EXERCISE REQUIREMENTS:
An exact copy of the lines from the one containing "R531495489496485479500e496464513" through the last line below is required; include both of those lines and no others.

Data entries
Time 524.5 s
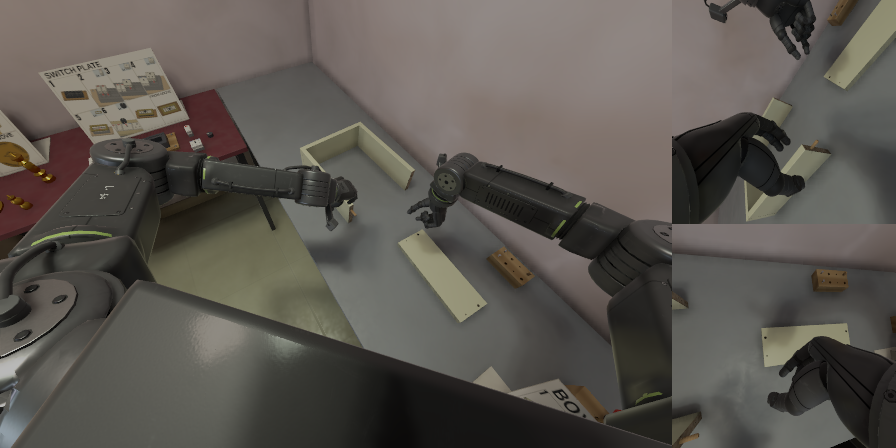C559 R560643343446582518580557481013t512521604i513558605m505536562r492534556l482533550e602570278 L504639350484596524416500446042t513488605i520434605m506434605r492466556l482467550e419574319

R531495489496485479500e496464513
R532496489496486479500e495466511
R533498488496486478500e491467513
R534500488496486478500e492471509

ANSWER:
R531495489496485479500e496464513
R532496489496486479500e495466511
R533498488496486478500e491467513
R534500488496486478500e492471509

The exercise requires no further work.